W środę Rada Miejska w Lidzbarku Warmińskim zatwierdziła cenę wywoławczą 48,1 mln zł dla kompleksu basenów Termy Warmińskie, które zbudowane zostały ponad sześć lat temu dzięki dotacji z UE za około 90 mln zł. Za przyjęciem uchwały w sprawie akceptacji ceny sprzedaży term zagłosowało 14 radnych miejskich, jeden był przeciwny. Lidzbarska Rada Powiatu podjęła podobną uchwałę w miniony czwartek, ponieważ obiekt był wspólną inwestycją obu samorządów, które mają po połowie udziałów. Uchwały upoważniają Zarząd Powiatu do rozpoczęcia procedury przetargowej.
Gmina i powiat mają otrzymać po połowie pieniędzy uzyskanych ze sprzedaży 10-hektarowej działki z obiektami basenowo-wypoczynkowymi. Według samorządowców, cenę wywoławczą – 48,1 mln zł „określono z uwzględnieniem wartości rynkowej ustalonej na podstawie operatu szacunkowego”.
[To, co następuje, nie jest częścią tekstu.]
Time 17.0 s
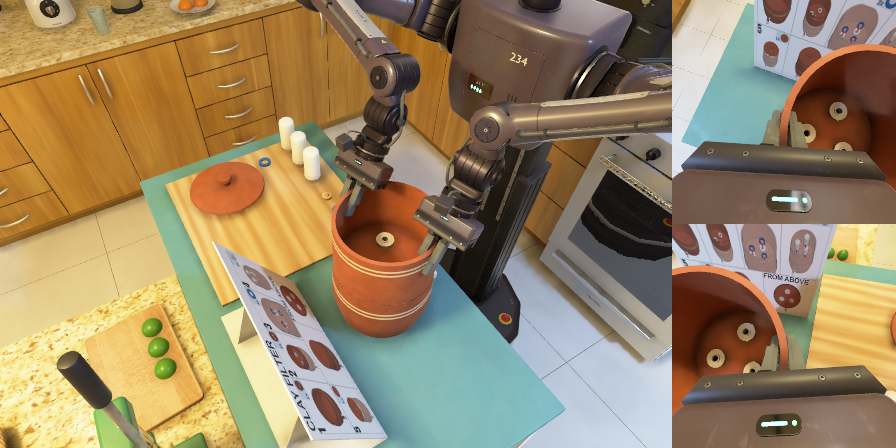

Władze powiatu i miasta uzasadniają plany sprzedaży Term Warmińskich tym, że samorządy nie są powołane do prowadzenia przedsięwzięć komercyjnych. Przypominają, że wzięły „na siebie” tę inwestycję, bo nie udało się jej zrealizować w modelu partnerstwa publiczno-prywatnego. Podkreślają, że własnością samorządów nadal pozostanie działka z odwiertem, czyli ujęciem wód termalnych o właściwościach leczniczych. Jest to istotne, ponieważ miasto rozbudowuje infrastrukturę uzdrowiskową i dąży do uzyskania statusu uzdrowiska.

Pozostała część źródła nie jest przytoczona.